Problems with Spreadsheets
Spreadsheets are good for data entry, but in reality we tend to use spreadsheet programs for much more than data entry. We use them to create data tables for publications, to generate summary statistics, and make figures. Laying out spreadsheets in this way often adds some difficulty when we want to take our data from the spreadsheet and use it in another program. Additional white space, merged cells, colour and grids may aid readability but are not easily handled by other programs that take our spreadsheet as an input to further analysis.
Generating statistics and figures in spreadsheets should be done with caution. The graphical, drag and drop nature of spreadsheet programs means that it can be very difficult, if not impossible, to replicate your steps (much less retrace anyone else’s). This is particularly true if your stats or figures require complex calculations. Furthermore, when performing calculations in a spreadsheet, it’s easy to accidentally apply a slightly different formula to multiple adjacent cells. This often makes it difficult to demonstrate data quality and consistency in our analysis.
Even when we are aware of some of the limitations that data in spreadsheets presents, often we have inherited spreadsheets from another colleague or data provider. In these situations we cannot exercise any control in its construction or entry of the data within it. Nevertheless it is important to be aware of the limitations these data may present, and know how to assess if any problems are present and how to overcome them.

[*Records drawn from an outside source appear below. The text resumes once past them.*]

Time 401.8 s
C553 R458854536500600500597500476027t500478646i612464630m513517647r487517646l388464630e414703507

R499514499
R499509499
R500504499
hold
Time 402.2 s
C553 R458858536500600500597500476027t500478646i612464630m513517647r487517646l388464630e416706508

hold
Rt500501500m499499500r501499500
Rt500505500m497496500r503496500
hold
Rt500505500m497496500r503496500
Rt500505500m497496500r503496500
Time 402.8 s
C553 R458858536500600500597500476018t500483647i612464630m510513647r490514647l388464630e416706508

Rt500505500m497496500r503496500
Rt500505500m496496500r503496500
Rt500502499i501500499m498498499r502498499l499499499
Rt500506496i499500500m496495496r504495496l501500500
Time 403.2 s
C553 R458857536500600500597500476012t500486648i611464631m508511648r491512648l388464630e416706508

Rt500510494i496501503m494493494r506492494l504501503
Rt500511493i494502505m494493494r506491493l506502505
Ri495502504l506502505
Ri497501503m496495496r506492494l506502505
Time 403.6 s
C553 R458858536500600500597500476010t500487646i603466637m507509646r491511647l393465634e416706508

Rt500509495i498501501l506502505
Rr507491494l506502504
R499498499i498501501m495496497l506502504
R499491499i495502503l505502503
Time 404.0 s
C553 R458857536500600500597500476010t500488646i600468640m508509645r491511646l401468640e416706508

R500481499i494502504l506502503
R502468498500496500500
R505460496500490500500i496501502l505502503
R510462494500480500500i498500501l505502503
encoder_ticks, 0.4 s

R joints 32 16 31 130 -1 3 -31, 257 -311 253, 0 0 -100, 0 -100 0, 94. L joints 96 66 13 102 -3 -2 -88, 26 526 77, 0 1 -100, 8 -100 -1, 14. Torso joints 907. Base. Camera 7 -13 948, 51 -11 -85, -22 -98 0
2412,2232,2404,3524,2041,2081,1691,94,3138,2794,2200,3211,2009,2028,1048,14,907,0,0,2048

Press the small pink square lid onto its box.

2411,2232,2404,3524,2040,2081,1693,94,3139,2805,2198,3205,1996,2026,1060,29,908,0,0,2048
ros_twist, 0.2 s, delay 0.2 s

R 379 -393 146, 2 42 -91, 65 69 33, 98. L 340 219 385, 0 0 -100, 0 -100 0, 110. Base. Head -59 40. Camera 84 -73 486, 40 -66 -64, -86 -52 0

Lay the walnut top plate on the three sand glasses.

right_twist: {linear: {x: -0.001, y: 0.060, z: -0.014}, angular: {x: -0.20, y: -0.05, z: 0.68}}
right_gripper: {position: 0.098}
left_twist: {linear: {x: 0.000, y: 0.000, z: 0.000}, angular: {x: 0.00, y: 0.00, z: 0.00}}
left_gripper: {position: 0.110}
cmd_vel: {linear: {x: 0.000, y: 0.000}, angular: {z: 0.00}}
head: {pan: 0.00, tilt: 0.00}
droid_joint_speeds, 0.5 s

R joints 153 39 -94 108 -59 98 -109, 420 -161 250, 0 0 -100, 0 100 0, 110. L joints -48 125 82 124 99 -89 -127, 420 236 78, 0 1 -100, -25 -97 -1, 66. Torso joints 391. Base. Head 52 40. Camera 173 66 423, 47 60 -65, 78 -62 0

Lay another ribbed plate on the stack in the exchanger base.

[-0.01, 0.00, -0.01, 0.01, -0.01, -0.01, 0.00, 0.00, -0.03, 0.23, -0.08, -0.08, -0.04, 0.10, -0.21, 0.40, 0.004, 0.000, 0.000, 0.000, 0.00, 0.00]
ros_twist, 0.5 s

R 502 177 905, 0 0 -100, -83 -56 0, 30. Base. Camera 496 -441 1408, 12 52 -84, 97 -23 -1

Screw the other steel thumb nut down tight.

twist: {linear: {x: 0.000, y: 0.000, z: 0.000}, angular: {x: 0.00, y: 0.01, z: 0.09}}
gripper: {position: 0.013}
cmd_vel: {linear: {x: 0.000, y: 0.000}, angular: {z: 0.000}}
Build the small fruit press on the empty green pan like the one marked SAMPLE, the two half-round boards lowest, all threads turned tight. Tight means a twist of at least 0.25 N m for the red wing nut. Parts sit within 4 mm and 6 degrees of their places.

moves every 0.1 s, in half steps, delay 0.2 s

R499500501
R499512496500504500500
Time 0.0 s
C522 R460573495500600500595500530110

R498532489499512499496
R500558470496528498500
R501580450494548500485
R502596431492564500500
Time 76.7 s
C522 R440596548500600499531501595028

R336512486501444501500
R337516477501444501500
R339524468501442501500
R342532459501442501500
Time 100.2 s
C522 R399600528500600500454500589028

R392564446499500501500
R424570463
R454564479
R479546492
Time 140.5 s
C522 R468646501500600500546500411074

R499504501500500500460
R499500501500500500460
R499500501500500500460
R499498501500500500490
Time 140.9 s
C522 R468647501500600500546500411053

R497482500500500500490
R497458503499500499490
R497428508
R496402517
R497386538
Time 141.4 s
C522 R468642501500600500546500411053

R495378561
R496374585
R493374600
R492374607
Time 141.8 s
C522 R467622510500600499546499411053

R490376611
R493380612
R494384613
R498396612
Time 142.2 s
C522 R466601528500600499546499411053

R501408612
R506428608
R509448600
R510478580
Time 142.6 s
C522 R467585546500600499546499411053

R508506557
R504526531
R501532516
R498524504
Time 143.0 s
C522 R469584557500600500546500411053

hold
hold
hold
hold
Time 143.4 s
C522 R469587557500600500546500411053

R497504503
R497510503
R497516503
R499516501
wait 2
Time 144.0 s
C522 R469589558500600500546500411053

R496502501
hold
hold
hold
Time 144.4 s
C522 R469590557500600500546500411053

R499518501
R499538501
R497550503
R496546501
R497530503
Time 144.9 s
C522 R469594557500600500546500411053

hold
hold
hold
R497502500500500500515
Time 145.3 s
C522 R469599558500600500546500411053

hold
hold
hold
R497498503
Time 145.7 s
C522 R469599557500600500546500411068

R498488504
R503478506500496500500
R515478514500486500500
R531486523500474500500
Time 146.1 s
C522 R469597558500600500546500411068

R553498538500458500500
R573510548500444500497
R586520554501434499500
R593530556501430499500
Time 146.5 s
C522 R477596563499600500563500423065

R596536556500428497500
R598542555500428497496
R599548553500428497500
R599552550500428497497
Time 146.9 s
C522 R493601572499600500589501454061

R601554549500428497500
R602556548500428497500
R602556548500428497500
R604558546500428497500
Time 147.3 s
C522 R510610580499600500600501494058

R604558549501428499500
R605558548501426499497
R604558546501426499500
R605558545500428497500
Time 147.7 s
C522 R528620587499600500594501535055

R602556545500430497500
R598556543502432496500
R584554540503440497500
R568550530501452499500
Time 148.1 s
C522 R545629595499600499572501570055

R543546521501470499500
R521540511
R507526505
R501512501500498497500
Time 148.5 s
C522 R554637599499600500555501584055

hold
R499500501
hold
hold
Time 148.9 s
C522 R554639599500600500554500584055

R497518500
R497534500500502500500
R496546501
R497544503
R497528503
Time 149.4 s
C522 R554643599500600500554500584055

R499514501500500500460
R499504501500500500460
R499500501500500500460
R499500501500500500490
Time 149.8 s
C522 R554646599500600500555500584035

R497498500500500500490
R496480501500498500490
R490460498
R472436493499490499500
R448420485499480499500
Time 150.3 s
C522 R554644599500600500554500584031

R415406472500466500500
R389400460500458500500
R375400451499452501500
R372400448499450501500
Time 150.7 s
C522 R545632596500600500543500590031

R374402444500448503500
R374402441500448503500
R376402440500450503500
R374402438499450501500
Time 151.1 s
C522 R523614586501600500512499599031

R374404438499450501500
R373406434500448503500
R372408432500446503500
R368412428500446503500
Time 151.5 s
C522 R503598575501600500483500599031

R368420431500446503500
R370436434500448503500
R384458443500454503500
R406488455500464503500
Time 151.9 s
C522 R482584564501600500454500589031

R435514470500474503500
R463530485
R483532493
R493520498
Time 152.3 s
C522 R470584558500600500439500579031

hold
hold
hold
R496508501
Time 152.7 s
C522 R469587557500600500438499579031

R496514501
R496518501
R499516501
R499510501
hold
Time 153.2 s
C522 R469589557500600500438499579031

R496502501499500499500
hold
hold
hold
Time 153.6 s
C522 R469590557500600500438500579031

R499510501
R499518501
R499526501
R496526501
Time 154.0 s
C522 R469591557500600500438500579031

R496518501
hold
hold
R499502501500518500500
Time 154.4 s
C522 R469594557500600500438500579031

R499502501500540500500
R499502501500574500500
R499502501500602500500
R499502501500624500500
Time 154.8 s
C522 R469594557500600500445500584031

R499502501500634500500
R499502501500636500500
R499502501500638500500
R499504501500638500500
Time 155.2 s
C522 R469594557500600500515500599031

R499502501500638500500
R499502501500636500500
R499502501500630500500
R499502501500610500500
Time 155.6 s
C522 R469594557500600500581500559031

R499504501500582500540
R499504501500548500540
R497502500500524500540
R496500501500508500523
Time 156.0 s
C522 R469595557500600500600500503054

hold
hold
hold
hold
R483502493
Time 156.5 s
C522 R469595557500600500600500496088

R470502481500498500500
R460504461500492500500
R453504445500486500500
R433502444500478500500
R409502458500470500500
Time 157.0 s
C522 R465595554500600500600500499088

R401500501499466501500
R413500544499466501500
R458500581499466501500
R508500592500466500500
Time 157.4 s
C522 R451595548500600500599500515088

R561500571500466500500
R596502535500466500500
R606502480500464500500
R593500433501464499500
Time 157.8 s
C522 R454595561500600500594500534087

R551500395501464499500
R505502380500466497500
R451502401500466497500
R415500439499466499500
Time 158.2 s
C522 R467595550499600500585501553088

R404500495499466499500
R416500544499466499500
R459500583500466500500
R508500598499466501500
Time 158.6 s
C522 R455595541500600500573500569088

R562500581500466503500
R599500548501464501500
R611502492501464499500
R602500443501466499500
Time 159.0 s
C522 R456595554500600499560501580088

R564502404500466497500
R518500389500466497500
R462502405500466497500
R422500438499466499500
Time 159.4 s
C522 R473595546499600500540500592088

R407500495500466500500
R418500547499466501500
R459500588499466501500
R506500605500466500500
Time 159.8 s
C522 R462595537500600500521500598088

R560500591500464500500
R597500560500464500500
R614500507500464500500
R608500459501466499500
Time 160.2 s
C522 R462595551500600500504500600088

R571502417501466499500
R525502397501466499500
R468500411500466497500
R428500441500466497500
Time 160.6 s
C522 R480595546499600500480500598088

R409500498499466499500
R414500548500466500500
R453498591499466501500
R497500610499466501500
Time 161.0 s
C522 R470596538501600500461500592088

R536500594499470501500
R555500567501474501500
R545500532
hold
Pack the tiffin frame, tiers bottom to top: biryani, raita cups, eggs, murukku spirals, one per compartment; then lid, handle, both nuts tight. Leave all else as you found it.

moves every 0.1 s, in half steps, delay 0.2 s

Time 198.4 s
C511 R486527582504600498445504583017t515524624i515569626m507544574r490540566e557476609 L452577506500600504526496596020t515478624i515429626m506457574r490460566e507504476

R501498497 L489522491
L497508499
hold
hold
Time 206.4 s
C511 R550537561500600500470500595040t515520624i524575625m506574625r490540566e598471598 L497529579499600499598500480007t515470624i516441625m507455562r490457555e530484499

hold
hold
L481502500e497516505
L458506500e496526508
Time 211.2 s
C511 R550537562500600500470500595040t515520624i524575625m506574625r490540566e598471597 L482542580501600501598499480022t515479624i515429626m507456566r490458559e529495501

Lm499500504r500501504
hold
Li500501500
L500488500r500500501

Using Spreadsheets for Data Entry and Cleaning
However, there are circumstances where you might want to use a spreadsheet program to produce “quick and dirty” calculations or figures, and some of these features can be used in data cleaning, prior to importation into a statistical analysis program. We will show you how to use some features of spreadsheet programs to check your data quality along the way and produce preliminary summary statistics.
In this lesson, we will assume that you are most likely using Excel as your primary spreadsheet program - there are other programs with similar functionality but Excel seems to be the most commonly used.